This workshop series ran from Jan 15 – 30 2023.

When I choose to see the good side of things, I’m not being naive. It is strategic and necessary. It’s how I’ve learned to survive through everything. – Waymond Wang, Everything Everywhere All at Once

In this workshop series, Kandaka Editor-In-Chief Amuna Wagner invites you to creatively cultivate tools for strategic optimism (despite the pain of existence). Through writing exercises and literature-led discussion, we will draw inspiration from feminist authors and each other. In three two-hour long sessions throughout January (beginning in the second week of Jan), we will write foundations to build supportive communities through words. We will learn and grow from grief, and practice embracing abundance wholly and fully. Each week, Amuna invites you to engage with a reading before we convene online for collective, thematic free writes. You do not need to be a writer to participate, and you can write in your (any) language of choice.
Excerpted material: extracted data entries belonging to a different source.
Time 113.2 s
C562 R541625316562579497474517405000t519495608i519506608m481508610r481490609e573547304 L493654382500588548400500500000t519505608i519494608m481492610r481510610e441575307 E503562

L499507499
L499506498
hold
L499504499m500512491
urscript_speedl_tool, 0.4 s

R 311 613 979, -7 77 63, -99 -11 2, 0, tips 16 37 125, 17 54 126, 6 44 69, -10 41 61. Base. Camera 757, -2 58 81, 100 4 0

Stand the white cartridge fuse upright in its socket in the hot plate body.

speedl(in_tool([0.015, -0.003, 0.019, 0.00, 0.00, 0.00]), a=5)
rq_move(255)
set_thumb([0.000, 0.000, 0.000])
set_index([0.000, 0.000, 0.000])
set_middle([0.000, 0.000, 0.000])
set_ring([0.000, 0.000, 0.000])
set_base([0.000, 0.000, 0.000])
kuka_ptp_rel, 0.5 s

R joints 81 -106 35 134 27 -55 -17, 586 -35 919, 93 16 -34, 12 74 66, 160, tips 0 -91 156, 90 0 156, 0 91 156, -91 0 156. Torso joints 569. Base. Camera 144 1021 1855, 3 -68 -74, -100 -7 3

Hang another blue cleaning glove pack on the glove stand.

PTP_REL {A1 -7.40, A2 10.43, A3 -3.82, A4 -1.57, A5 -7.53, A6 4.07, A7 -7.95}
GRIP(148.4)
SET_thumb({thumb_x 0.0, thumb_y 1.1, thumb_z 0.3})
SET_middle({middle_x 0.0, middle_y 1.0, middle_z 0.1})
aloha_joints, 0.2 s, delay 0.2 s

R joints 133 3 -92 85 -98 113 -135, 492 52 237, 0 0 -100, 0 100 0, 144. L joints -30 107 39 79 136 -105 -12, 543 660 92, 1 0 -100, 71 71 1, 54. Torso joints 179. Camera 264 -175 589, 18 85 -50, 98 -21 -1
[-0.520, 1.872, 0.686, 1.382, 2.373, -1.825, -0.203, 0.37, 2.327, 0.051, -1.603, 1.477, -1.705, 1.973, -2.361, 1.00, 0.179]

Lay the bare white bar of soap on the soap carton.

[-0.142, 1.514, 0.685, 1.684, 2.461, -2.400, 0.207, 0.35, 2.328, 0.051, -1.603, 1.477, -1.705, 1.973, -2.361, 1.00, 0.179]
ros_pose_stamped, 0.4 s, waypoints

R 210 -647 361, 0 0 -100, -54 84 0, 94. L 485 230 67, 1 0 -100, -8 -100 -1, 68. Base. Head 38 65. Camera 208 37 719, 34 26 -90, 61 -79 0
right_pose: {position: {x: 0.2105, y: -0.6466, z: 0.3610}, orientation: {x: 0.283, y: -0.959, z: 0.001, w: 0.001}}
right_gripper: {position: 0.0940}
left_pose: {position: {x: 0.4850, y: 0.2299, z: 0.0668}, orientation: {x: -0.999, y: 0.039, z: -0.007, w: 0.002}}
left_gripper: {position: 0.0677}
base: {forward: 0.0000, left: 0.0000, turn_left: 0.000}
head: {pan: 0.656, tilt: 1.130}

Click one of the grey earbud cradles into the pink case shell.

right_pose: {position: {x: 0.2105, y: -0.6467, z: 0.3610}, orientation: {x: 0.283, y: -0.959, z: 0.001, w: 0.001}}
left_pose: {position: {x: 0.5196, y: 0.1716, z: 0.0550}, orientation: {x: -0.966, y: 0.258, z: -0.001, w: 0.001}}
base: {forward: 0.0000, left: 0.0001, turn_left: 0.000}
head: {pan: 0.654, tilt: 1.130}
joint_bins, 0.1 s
The structure of this workshop will go as follows:

1. Writing Community (reading a snippet of Akwaeke Emezi’s Freshwater)

2. Writing Grief (reading a snippet of Arundhati Roy’s The Ministry of Utmost Happiness)

3. Writing Abundance (reading TBA)

This workshop series is offered on a sliding price scale. The suggested contribution is $50. The minimum contribution is $15. Pay what you can and do not be discouraged to sign up with whatever it is you can offer!

Sign up here

Amuna Wagner is a writer, filmmaker and journalist. She studied International Relations and Arabic at the School of Oriental and African Studies, University of London, with a special interest in decolonising processes and the politics of gender. In her art, Amuna explores the many ways through which we heal ourselves and others: ancestry, identity, pleasure activism, feminist spiritualities, and creative knowledge production. Amuna is Co-founder and Editor-In-Chief of Kandaka, a platform that imagines feminist futures at the intersection of art, pleasure, and activism. She has published articles and poetry on The Pan African Music Magazine, Amaka Studio, Egyptian Streets, Skin Deep, Meeting of Minds, shado mag, Rosa Mag and sweetthangzine. She has been facilitating creative writing for three years. Her most recent writing class, entitled Reading Feminism/Writing To Live, produced High Priestess in Low Tides, a zine from Cairo to the world.